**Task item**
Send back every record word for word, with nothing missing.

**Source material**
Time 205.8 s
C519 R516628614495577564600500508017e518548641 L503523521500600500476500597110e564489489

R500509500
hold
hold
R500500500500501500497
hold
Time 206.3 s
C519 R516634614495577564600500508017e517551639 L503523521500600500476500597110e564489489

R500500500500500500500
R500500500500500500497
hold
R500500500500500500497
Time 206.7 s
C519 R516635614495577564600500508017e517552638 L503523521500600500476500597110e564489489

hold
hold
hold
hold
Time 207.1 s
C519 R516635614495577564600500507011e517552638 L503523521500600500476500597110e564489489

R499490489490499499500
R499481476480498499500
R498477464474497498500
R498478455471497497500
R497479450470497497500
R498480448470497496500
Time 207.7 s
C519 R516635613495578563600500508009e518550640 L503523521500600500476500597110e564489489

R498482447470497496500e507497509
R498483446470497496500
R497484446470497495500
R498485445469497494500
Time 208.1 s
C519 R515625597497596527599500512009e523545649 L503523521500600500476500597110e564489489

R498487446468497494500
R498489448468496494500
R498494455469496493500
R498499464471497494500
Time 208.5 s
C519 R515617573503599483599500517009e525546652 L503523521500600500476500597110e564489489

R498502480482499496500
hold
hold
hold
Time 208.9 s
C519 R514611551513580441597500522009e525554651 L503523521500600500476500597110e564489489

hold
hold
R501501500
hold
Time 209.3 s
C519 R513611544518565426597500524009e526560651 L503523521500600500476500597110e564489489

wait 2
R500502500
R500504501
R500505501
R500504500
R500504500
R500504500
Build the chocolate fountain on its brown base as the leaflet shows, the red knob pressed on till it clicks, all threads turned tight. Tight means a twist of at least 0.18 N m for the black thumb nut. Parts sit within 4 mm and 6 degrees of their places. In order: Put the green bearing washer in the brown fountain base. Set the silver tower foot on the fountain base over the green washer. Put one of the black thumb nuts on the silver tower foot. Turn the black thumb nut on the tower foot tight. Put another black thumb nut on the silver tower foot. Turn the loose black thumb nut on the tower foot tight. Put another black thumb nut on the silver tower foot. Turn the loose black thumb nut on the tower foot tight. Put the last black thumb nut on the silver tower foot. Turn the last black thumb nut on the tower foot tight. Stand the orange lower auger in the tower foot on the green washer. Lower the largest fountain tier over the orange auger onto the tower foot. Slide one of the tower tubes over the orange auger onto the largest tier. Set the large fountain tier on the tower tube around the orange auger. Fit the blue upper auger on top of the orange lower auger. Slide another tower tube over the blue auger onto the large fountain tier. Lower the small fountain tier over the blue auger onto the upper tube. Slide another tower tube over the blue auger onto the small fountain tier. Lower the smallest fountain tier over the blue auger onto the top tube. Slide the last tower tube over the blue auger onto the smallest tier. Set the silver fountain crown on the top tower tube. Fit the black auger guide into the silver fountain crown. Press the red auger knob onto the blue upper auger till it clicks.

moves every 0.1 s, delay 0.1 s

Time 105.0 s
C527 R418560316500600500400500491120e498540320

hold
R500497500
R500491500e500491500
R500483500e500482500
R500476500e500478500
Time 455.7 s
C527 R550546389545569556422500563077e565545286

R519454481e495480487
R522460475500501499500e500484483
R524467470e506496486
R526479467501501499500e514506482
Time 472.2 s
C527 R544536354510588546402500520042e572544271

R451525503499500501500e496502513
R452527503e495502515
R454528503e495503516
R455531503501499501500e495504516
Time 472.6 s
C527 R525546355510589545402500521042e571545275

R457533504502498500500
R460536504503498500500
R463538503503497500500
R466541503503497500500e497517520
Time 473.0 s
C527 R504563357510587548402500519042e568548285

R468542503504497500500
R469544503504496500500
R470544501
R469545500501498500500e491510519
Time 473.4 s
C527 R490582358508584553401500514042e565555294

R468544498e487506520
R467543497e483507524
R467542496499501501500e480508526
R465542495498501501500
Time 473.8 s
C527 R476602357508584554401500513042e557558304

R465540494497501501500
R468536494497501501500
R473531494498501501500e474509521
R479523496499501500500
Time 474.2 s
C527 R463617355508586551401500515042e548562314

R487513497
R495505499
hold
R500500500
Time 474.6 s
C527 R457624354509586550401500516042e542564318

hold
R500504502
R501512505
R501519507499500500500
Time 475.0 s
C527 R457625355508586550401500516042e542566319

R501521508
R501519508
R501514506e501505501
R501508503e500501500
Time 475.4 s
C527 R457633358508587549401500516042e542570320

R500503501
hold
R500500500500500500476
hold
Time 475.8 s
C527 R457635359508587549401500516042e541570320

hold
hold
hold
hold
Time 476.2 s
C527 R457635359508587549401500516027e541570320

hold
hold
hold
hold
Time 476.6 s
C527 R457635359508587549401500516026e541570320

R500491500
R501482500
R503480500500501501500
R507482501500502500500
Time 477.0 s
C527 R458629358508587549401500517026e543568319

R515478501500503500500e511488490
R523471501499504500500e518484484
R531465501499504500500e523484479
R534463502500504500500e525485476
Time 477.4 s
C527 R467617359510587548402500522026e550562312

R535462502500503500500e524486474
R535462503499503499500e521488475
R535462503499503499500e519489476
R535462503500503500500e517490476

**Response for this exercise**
Time 205.8 s
C519 R516628614495577564600500508017e518548641 L503523521500600500476500597110e564489489

R500509500
hold
hold
R500500500500501500497
hold
Time 206.3 s
C519 R516634614495577564600500508017e517551639 L503523521500600500476500597110e564489489

R500500500500500500500
R500500500500500500497
hold
R500500500500500500497
Time 206.7 s
C519 R516635614495577564600500508017e517552638 L503523521500600500476500597110e564489489

hold
hold
hold
hold
Time 207.1 s
C519 R516635614495577564600500507011e517552638 L503523521500600500476500597110e564489489

R499490489490499499500
R499481476480498499500
R498477464474497498500
R498478455471497497500
R497479450470497497500
R498480448470497496500
Time 207.7 s
C519 R516635613495578563600500508009e518550640 L503523521500600500476500597110e564489489

R498482447470497496500e507497509
R498483446470497496500
R497484446470497495500
R498485445469497494500
Time 208.1 s
C519 R515625597497596527599500512009e523545649 L503523521500600500476500597110e564489489

R498487446468497494500
R498489448468496494500
R498494455469496493500
R498499464471497494500
Time 208.5 s
C519 R515617573503599483599500517009e525546652 L503523521500600500476500597110e564489489

R498502480482499496500
hold
hold
hold
Time 208.9 s
C519 R514611551513580441597500522009e525554651 L503523521500600500476500597110e564489489

hold
hold
R501501500
hold
Time 209.3 s
C519 R513611544518565426597500524009e526560651 L503523521500600500476500597110e564489489

wait 2
R500502500
R500504501
R500505501
R500504500
R500504500
R500504500
Build the chocolate fountain on its brown base as the leaflet shows, the red knob pressed on till it clicks, all threads turned tight. Tight means a twist of at least 0.18 N m for the black thumb nut. Parts sit within 4 mm and 6 degrees of their places. In order: Put the green bearing washer in the brown fountain base. Set the silver tower foot on the fountain base over the green washer. Put one of the black thumb nuts on the silver tower foot. Turn the black thumb nut on the tower foot tight. Put another black thumb nut on the silver tower foot. Turn the loose black thumb nut on the tower foot tight. Put another black thumb nut on the silver tower foot. Turn the loose black thumb nut on the tower foot tight. Put the last black thumb nut on the silver tower foot. Turn the last black thumb nut on the tower foot tight. Stand the orange lower auger in the tower foot on the green washer. Lower the largest fountain tier over the orange auger onto the tower foot. Slide one of the tower tubes over the orange auger onto the largest tier. Set the large fountain tier on the tower tube around the orange auger. Fit the blue upper auger on top of the orange lower auger. Slide another tower tube over the blue auger onto the large fountain tier. Lower the small fountain tier over the blue auger onto the upper tube. Slide another tower tube over the blue auger onto the small fountain tier. Lower the smallest fountain tier over the blue auger onto the top tube. Slide the last tower tube over the blue auger onto the smallest tier. Set the silver fountain crown on the top tower tube. Fit the black auger guide into the silver fountain crown. Press the red auger knob onto the blue upper auger till it clicks.

moves every 0.1 s, delay 0.1 s

Time 105.0 s
C527 R418560316500600500400500491120e498540320

hold
R500497500
R500491500e500491500
R500483500e500482500
R500476500e500478500
Time 455.7 s
C527 R550546389545569556422500563077e565545286

R519454481e495480487
R522460475500501499500e500484483
R524467470e506496486
R526479467501501499500e514506482
Time 472.2 s
C527 R544536354510588546402500520042e572544271

R451525503499500501500e496502513
R452527503e495502515
R454528503e495503516
R455531503501499501500e495504516
Time 472.6 s
C527 R525546355510589545402500521042e571545275

R457533504502498500500
R460536504503498500500
R463538503503497500500
R466541503503497500500e497517520
Time 473.0 s
C527 R504563357510587548402500519042e568548285

R468542503504497500500
R469544503504496500500
R470544501
R469545500501498500500e491510519
Time 473.4 s
C527 R490582358508584553401500514042e565555294

R468544498e487506520
R467543497e483507524
R467542496499501501500e480508526
R465542495498501501500
Time 473.8 s
C527 R476602357508584554401500513042e557558304

R465540494497501501500
R468536494497501501500
R473531494498501501500e474509521
R479523496499501500500
Time 474.2 s
C527 R463617355508586551401500515042e548562314

R487513497
R495505499
hold
R500500500
Time 474.6 s
C527 R457624354509586550401500516042e542564318

hold
R500504502
R501512505
R501519507499500500500
Time 475.0 s
C527 R457625355508586550401500516042e542566319

R501521508
R501519508
R501514506e501505501
R501508503e500501500
Time 475.4 s
C527 R457633358508587549401500516042e542570320

R500503501
hold
R500500500500500500476
hold
Time 475.8 s
C527 R457635359508587549401500516042e541570320

hold
hold
hold
hold
Time 476.2 s
C527 R457635359508587549401500516027e541570320

hold
hold
hold
hold
Time 476.6 s
C527 R457635359508587549401500516026e541570320

R500491500
R501482500
R503480500500501501500
R507482501500502500500
Time 477.0 s
C527 R458629358508587549401500517026e543568319

R515478501500503500500e511488490
R523471501499504500500e518484484
R531465501499504500500e523484479
R534463502500504500500e525485476
Time 477.4 s
C527 R467617359510587548402500522026e550562312

R535462502500503500500e524486474
R535462503499503499500e521488475
R535462503499503499500e519489476
R535462503500503500500e517490476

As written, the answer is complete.